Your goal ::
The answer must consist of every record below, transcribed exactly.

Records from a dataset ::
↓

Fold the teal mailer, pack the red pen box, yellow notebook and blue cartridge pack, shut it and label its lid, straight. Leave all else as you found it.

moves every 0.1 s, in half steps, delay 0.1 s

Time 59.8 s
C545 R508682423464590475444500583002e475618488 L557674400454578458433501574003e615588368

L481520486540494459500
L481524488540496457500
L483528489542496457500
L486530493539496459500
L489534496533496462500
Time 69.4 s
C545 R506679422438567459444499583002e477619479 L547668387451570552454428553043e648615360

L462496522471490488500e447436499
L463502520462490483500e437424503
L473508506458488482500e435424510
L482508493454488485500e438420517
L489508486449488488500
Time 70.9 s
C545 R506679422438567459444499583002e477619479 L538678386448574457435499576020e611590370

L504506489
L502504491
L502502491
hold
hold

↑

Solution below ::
Fold the teal mailer, pack the red pen box, yellow notebook and blue cartridge pack, shut it and label its lid, straight. Leave all else as you found it.

moves every 0.1 s, in half steps, delay 0.1 s

Time 59.8 s
C545 R508682423464590475444500583002e475618488 L557674400454578458433501574003e615588368

L481520486540494459500
L481524488540496457500
L483528489542496457500
L486530493539496459500
L489534496533496462500
Time 69.4 s
C545 R506679422438567459444499583002e477619479 L547668387451570552454428553043e648615360

L462496522471490488500e447436499
L463502520462490483500e437424503
L473508506458488482500e435424510
L482508493454488485500e438420517
L489508486449488488500
Time 70.9 s
C545 R506679422438567459444499583002e477619479 L538678386448574457435499576020e611590370

L504506489
L502504491
L502502491
hold
hold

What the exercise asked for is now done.